With Rabih Abou Khalil in Taiwan

Touring with Rabih Abou Khalil was always an adventure. We met playing a concert in Athens with Glen Velez in 1991 (I was on a break from the Flecktones). I played more than a hundred concerts with him from 1993 to 1997 (and a few after that), and recorded 2 cd’s. We performed mostly in Europe, but also in more exotic places like Syria, Jordan, Macedonia, and Taiwan. I played the Taiwan Jazz Festival in 1994, one of my first gigs with Rabih. It was part of a ’round- the- world- in- ten-days- tour, which I only realized as I was doing it. Montreal, Den Haag (North Sea Festival, near Amsterdam), Taiwan, L.A. (where I had a recording session), and home to Chicago.

Rabih had sent a mountain of faxes back and forth to the head organizer, a woman whom I will call Emily Shen. One of the things she insisted on toward the end was that we attend a press conference 3 days before our concert. In spite of Rabih’s strong protests, we had to leave Amsterdam immediately after our gig and fly to Taipei through Hong Kong. Exhausted, we were hustled to the press conference without even checking into our hotel. After we grabbed a few bites of leftover hors d’ouvres, we sat down and waited, all sweaty and hungry. Rabih, ever the Lebanese gentleman, introduced himself to Emily Shen and gave her a present. She seemed totally unimpressed, unfriendly and brusque. He was surprised and a little offended to receive such a cold reception after all of the faxing and phoning and travelling.

The press conference consisted of “Mr. Rabih Abou Khalil, would you please introduce the members of your band.” It was like a roll call. We each stood up when our name was called. That was it. Needless to say, we were not happy. You’d think that we would be allowed to go to the hotel, but NO, another surprise! The real reason they wanted us there three days early- we had to perform a Free outdoor concert in Chiang Kai Shek Park. It was 95 degrees and just about as humid. Hurry hurry to the park! Right away! Of course, we waited for several hours outdoors in the sticky heat, and then played. Although there were considerable language problems between us and the sound man, it went pretty well.

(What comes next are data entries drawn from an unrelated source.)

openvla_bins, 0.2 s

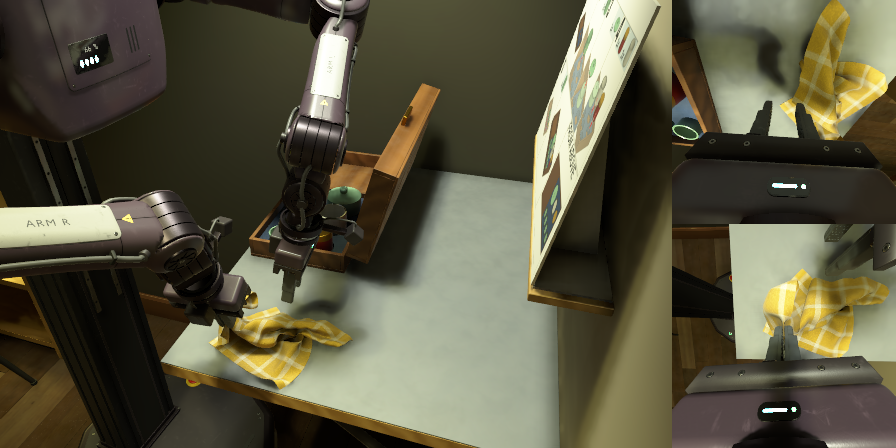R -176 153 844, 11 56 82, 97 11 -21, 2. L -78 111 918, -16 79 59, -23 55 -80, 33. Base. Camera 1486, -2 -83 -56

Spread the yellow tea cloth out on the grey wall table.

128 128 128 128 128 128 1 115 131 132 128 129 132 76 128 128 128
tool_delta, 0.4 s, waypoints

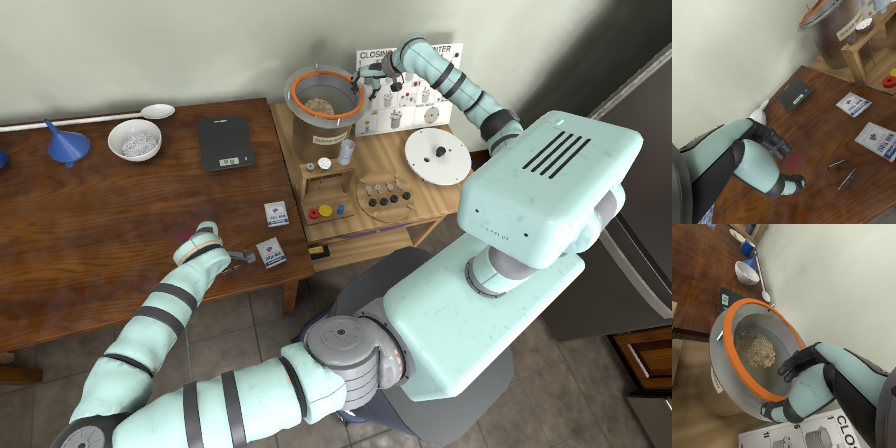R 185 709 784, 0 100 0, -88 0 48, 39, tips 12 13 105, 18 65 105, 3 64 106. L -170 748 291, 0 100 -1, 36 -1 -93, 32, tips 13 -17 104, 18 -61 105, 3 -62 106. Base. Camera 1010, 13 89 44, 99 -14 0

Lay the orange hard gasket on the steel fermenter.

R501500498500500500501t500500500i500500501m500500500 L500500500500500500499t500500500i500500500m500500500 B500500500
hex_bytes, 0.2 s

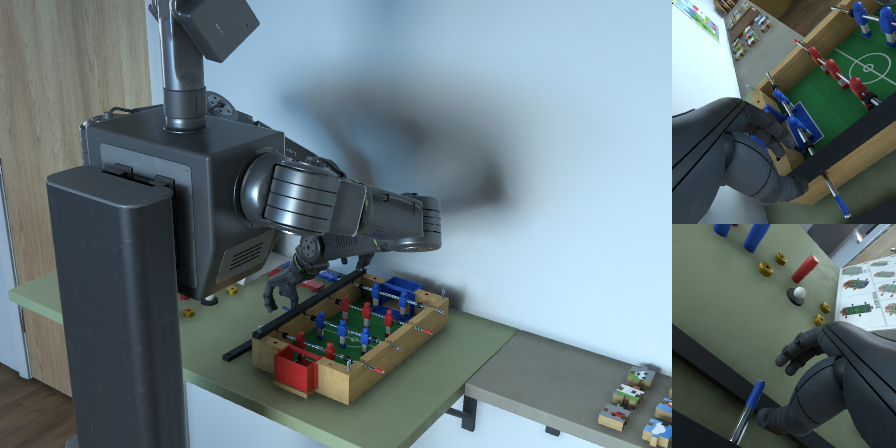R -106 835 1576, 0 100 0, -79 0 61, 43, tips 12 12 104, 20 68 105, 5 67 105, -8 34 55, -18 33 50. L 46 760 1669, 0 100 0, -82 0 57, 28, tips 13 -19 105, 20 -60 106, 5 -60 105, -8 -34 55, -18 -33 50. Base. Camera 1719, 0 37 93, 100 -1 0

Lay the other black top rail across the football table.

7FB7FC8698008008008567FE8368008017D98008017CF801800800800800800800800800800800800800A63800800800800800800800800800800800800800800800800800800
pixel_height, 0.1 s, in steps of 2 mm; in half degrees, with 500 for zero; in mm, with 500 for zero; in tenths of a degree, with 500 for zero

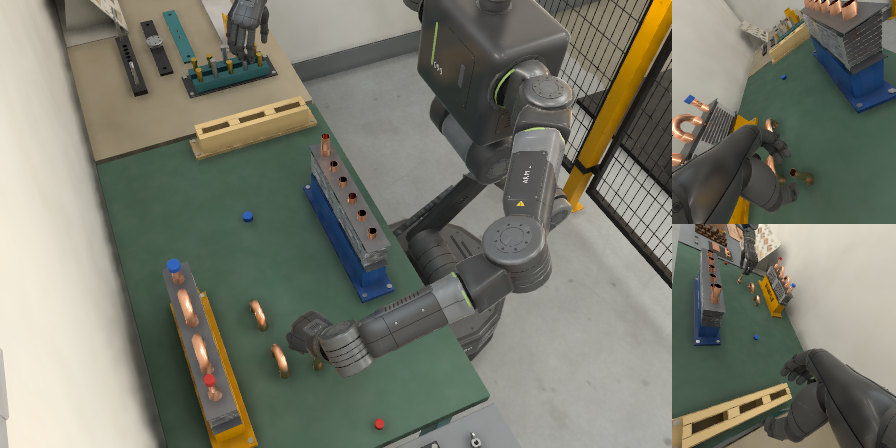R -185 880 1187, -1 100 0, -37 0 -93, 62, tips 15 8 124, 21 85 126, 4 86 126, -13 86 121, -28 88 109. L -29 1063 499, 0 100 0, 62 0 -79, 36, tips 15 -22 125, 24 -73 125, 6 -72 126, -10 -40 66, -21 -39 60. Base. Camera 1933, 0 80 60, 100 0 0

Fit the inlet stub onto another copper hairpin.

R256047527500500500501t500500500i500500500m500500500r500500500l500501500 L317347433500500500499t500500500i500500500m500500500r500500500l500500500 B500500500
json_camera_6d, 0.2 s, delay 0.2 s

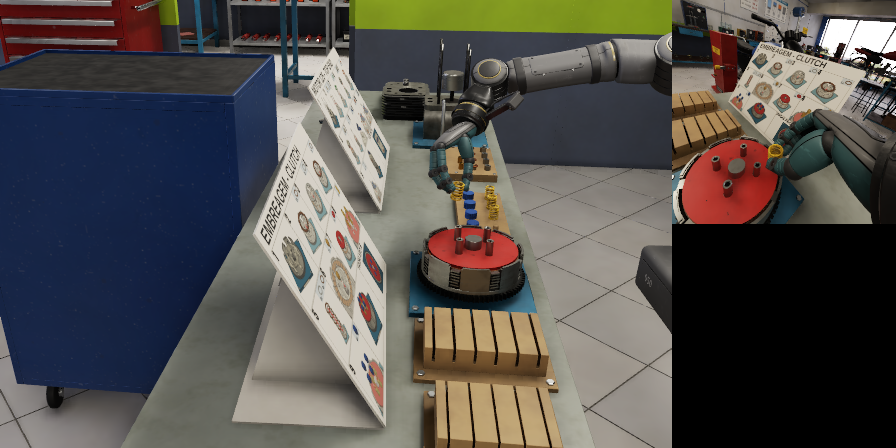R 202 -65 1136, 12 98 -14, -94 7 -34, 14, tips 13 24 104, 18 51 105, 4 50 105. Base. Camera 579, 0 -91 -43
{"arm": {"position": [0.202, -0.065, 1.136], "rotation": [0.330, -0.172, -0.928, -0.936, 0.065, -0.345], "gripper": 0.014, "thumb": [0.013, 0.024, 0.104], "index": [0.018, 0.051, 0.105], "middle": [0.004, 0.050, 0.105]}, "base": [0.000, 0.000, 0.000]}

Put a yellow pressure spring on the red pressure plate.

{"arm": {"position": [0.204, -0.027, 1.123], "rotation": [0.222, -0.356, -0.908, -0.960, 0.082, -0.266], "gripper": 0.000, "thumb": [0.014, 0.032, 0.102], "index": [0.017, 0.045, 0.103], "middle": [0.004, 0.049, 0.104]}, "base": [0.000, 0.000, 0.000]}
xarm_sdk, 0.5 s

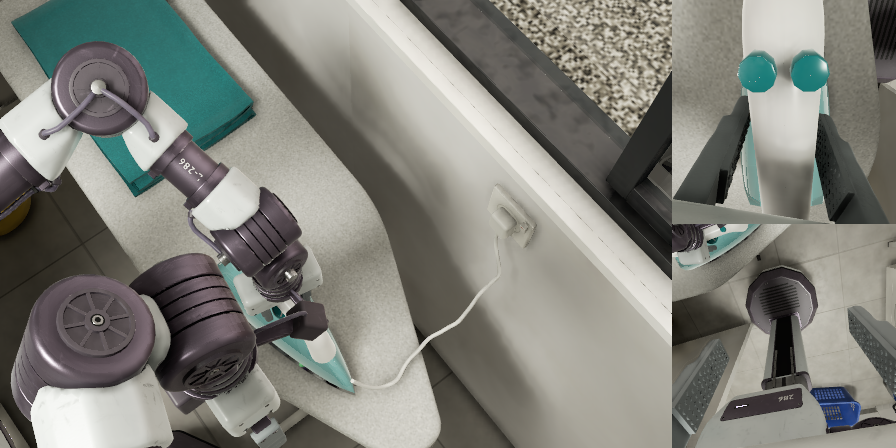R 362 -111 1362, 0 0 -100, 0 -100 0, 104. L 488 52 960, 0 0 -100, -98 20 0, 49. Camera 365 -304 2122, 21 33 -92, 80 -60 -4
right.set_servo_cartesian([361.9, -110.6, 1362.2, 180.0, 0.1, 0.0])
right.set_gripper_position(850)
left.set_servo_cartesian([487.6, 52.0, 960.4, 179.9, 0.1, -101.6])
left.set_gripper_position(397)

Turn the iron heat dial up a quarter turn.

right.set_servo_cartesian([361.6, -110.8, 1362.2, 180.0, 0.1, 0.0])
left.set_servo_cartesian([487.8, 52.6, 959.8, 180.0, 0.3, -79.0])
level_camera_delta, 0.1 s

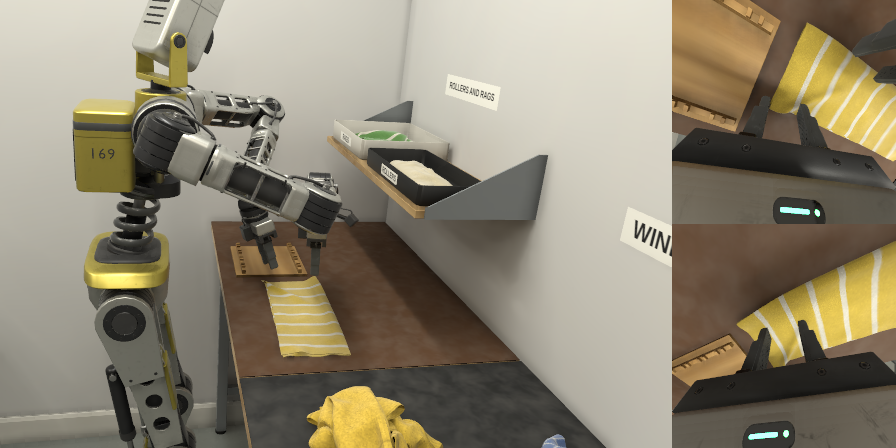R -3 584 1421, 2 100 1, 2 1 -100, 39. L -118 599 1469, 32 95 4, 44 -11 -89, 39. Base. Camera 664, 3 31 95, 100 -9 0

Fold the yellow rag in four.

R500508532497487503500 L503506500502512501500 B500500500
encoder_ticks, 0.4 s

Finally, they took us to the hotel. As soon as we could shower and change, the 4 of us went to a restaurant in the hotel with an all- you- can -eat buffet. We ordered, the first two dishes came, and they were delicious. We waited and waited for the rest to come, then finally called the waiter over and asked where the rest of the food was. We were told that the cook had gone home. (It was hours before the listed closing time). By this time, we had all been up for more than 24 hours. Rabih, who had somehow stayed calm during everything, went ballistic. He screamed at the manager, who then told him that the real reason why the cook went home was that we had ordered things that he didn’t think Europeans would like. The fact that we were two Arabs, an Indian, and an American didn’t alter his opinion.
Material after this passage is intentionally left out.